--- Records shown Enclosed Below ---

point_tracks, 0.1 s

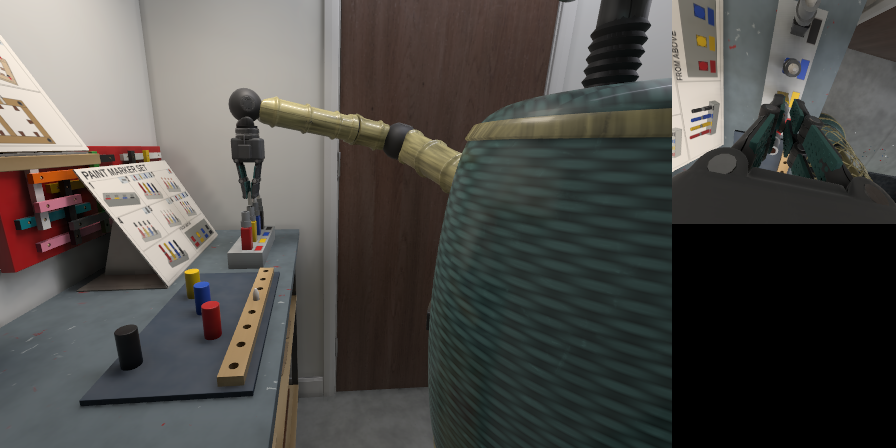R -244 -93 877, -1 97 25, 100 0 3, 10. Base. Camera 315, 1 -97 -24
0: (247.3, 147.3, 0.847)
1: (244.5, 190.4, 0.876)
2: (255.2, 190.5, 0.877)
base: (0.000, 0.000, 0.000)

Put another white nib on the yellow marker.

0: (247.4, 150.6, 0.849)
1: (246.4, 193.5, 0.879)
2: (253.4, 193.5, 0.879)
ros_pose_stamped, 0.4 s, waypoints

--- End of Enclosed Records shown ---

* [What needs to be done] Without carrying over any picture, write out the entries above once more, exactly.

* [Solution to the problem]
point_tracks, 0.1 s

R -244 -93 877, -1 97 25, 100 0 3, 10. Base. Camera 315, 1 -97 -24
0: (247.3, 147.3, 0.847)
1: (244.5, 190.4, 0.876)
2: (255.2, 190.5, 0.877)
base: (0.000, 0.000, 0.000)

Put another white nib on the yellow marker.

0: (247.4, 150.6, 0.849)
1: (246.4, 193.5, 0.879)
2: (253.4, 193.5, 0.879)
ros_pose_stamped, 0.4 s, waypoints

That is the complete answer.